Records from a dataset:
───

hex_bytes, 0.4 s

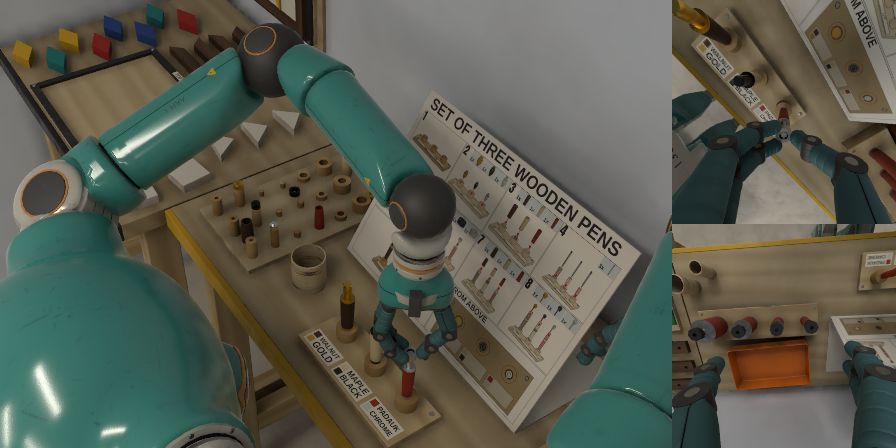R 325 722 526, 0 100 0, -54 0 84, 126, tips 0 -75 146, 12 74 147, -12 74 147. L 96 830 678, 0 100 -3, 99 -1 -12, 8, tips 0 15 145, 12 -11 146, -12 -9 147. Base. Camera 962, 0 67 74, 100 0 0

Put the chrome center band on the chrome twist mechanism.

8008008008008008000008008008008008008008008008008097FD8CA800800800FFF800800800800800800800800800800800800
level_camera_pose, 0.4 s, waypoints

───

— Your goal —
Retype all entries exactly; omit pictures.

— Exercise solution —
hex_bytes, 0.4 s

R 325 722 526, 0 100 0, -54 0 84, 126, tips 0 -75 146, 12 74 147, -12 74 147. L 96 830 678, 0 100 -3, 99 -1 -12, 8, tips 0 15 145, 12 -11 146, -12 -9 147. Base. Camera 962, 0 67 74, 100 0 0

Put the chrome center band on the chrome twist mechanism.

8008008008008008000008008008008008008008008008008097FD8CA800800800FFF800800800800800800800800800800800800
level_camera_pose, 0.4 s, waypoints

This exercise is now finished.